Well, I don't really need others to agree with my theory, so if that's
how it's viewed, so be it. Nonetheless, I view it as tossing out data
that was taken under different conditions than the ones I live under.
Although the basics don't change (C, C++, Java, Verilog, VHDL are all
turing-complete, as are my workstation and the embedded systems I
sometimes program on), the details can make things qualitatively
enough different that they actually appear to be quantatively
different. It's like quantum mechanics vs. Newtonian physics.

For example, on my desktop, if I'm solving an engineering problem, I
might throw Python and numpy, or matlab, and gobs of RAM and CPU at
it. On a 20 MIPS, fixed point, low-precision embedded system with a
total of 128K memory, I don't handle the problem the same way.

I find the same with language differences. I assumed your complaint
when you started this thread was that a particular language was
*forcing* you into a paradigm you felt might be sub-optimal. My
opinion is that, even when languages don't *force* you into a
particular paradigm, there is an impedance match between coding style
and language that you ignore at the peril of your own frustration.

So when somebody says " I don't change the way I code when I code in
Verilog vs. VHDL
or C vs. Java, the compiler just does a better job of catching my
stupid mistakes, allowing me to get things done faster." I just can't
even *relate* to that viewpoint. It is that of an alien from a
different universe, so has no bearing on my day to day existence.

Regards,
Pat

 

[Patrick Maupin]

On Apr 16, 1:25 pm, rickman <gnu...@gmail.com> wrote:

Hmmm...  The date on that article is 04/07/2003 11:28 AM EDT.  Seven
years later I still don't see any sign that VHDL is going away... or
did I miss something?

True, but you also have to remember in the early 90s that all the
industry pundits thought verilog was dead...

 

[rickman]

On Apr 16, 2:45 pm, glen herrmannsfeldt <g...@ugcs.caltech.edu> wrote:

In comp.arch.fpga rickman <gnu...@gmail.com> wrote:
(snip)

I was listening to a lecture by a college once who indicated that you
don't need to use static timing analysis since you can use a timing
based simulation!  I queried him on this a bit and he seemed to think
that you just needed to have a "good enough" test bench.  I was
incredulous about this for a long time.  Now I realize he was just a
moron^H^H^H^H^H^H^H ill informed!

I suppose so, but consider it the other way around.

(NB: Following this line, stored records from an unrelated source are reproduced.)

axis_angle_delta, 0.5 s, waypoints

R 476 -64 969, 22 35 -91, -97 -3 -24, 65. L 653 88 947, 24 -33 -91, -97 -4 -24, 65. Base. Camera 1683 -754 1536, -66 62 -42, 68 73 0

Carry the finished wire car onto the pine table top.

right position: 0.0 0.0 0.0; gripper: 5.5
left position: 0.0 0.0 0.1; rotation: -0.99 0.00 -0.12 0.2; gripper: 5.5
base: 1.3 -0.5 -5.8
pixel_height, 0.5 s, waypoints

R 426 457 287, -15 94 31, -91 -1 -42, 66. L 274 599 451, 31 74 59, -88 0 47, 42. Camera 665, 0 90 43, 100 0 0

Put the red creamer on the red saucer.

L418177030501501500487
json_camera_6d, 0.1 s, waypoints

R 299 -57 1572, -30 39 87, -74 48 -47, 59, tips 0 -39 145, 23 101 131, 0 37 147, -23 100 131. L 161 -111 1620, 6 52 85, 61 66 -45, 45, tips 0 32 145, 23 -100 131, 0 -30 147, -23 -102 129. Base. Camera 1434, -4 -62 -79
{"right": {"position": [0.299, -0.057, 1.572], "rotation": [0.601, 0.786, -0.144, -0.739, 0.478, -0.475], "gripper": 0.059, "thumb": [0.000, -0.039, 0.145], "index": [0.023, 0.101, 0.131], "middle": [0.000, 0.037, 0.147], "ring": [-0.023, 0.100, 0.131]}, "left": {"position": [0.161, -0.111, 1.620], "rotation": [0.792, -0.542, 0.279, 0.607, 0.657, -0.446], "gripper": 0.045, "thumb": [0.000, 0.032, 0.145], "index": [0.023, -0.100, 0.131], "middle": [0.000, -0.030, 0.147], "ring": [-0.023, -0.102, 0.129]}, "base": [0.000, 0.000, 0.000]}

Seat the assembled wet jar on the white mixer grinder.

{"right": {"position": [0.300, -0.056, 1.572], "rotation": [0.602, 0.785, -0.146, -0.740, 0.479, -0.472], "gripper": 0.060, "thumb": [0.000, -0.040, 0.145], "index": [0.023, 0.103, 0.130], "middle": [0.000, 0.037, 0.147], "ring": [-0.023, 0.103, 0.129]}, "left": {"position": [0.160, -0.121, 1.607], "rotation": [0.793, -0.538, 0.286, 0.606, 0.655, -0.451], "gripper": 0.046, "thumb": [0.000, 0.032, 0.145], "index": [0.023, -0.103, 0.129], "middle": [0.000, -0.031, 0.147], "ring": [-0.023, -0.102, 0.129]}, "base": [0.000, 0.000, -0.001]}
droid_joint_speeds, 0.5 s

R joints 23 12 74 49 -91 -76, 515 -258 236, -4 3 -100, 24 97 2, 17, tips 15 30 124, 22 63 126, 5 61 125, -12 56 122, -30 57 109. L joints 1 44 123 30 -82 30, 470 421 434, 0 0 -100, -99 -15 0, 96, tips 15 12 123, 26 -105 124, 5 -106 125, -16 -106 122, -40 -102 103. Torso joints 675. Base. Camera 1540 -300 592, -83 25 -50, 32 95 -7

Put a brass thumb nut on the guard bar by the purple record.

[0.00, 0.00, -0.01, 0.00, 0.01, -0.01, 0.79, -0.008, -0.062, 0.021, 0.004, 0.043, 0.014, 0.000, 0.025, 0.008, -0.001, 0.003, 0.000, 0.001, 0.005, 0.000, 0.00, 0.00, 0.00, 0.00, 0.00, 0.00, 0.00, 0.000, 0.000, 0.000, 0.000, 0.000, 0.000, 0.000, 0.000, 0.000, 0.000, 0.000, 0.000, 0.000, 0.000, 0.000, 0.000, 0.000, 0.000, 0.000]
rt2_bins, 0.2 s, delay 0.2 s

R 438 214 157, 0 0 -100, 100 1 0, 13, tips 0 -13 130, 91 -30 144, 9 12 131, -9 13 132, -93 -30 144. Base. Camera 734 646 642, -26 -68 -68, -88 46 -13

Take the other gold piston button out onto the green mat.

If your test bench is good enough then it will catch all static
timing failures (eventually).  With static timing analysis, there
are many things that you don't need to check with the test bench.

I don't follow what you are saying. This first sentence seems to be
saying that a timing simulation *is* a good place to find timing
problems, or are you talking about real world test benches? The point
is that static timing is enough to catch all timing failures given
that your timing constraints cover the design properly... and I agree
that is a big given. Your second sentence seems to be agreeing with
my previous statement.

Also, you can't do static timing analysis on the implemented logic.
(That is, given an actual built circuit and a logic analyzer.)

So?

Now, setup and hold violations are easy to test with static
analysis, but much harder to check in actual logic.  Among others,
you would want to check all possible clock skew failures, which is
normally not possible.  With the right test bench and logic
implementation (including programmable delays on each FF clock)
it might be possible, though.

In twenty years of designing with FPGAs I have never found a clock
skew problem. I always write my code to allow the clock trees to
deliver the clocks and I believe the tools guaranty that there will
not be a skew problem. Static timing actually does cover clock skew,
at least the tools I use.

BTW, how do you design a "right test bench"? Static timing analysis
will at least give you the coverage level although one of my
complaints is that they don't provide any tools for analyzing if your
constraints are correct. But I have no idea how to verify that my
test bench is testing the timing adequately.

Rick

 

[glen herrmannsfeldt]

In comp.arch.fpga rickman <gnuarm@gmail.com> wrote:
(snip on test benches)

I suppose so, but consider it the other way around.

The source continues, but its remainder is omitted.